Failing to acknowledge the deep gulf between the two communities, Britain hoped to bring the Arabs and Jews to live together and share the land. It even tried to squiggle out of its duplicitous diplomacy by asserting it did not mean the entire area of Palestine as entitled to the Jews, and wished to accommodate non-Jews as well. In any case, the progression of events saw the rise of Hitler, and a reckless massacre of the Jewish community, that spread panic and an uncontrolled degree of Jewish influx into Palestine. Jews immigrated through sea and land and the Arabs panicked. They launched a revolution that was ruthlessly crushed by the British. Britain, desperate to settle the issues, tried to put forth inadequate proposals that were outrightly rejected.

Added to this was constant pressure from the USA to allow more Jews into Palestine. Bevin, the then Prime Minister of Britain, specifically asserted USA’s role. This was not entirely untrue- Truman proved to be uncooperative. He refused to send American troops to restore order, or even let Jewish immigrants enter USA. Conditions in Palestine deteriorated with a rise in terrorism led by Jews, and terrible instability hit the region.

After the end of the Second World War, a tired, drained Britain simply walked out of Palestine, handing over the issue to United Nations. United Nations passed a resolution to divide the area of conflict into two regions: Israel for Jews and Palestine for Arabs. Vicious fighting between the two groups broke out, and having full knowledge of this fact, Britain withdrew all its troops. Ben Gurion, the UN Secretary General at the time, declared the formation of Israel officially in May 1948. Egypt, Syria, Iraq, Jordan and Lebanon immediately declared war.

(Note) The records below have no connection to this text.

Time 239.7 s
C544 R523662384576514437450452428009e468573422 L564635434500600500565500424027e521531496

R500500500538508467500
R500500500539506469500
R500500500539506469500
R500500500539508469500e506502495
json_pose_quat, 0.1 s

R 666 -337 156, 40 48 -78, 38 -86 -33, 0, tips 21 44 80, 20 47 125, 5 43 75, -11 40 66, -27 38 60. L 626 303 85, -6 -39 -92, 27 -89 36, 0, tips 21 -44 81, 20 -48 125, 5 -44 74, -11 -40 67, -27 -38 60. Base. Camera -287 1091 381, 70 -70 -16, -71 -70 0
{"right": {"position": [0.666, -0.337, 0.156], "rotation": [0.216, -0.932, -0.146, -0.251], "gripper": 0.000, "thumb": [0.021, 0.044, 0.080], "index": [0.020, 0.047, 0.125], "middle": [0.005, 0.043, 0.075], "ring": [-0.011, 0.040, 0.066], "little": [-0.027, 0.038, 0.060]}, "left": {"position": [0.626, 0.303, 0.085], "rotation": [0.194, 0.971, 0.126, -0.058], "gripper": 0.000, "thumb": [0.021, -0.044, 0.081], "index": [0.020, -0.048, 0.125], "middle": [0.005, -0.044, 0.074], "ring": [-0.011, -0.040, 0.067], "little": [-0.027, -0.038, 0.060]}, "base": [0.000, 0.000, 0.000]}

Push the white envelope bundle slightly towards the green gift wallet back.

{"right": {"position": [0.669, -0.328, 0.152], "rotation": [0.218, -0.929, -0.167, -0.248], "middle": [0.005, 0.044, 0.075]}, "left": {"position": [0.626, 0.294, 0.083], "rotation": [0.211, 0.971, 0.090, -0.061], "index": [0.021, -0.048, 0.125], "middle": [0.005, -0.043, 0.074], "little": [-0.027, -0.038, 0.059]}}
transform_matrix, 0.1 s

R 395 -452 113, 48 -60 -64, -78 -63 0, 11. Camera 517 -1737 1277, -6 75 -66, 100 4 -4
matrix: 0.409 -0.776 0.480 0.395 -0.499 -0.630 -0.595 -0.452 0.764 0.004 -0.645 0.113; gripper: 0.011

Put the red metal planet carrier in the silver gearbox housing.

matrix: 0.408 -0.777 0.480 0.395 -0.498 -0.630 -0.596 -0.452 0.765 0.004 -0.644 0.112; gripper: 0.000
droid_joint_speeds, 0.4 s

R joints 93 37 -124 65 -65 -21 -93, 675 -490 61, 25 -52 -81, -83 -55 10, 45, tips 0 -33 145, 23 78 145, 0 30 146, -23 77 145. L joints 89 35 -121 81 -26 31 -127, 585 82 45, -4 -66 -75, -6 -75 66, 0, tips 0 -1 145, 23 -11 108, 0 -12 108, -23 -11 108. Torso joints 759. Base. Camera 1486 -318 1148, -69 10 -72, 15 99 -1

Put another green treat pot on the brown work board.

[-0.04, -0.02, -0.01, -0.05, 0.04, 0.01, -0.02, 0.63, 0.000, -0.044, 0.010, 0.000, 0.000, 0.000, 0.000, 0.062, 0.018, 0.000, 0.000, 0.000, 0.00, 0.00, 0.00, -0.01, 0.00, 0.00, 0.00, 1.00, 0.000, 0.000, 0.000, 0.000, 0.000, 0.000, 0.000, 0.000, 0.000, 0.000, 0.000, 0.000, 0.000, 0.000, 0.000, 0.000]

Thus began one of the most crippling of civil crises in a region, continuing for years on full scale, one that has not died down even today. While the religious sentimentality was an obvious seed of discord, it was undoubtedly aggravated by the selfish interests of Britain and other Western Nations, especially USA. Diplomatic announcements on sensitive issues is a crucial subject matter- Exactly one hundred years ago, Arthur Balfour failed to realize this, as does the President of the United States of America today.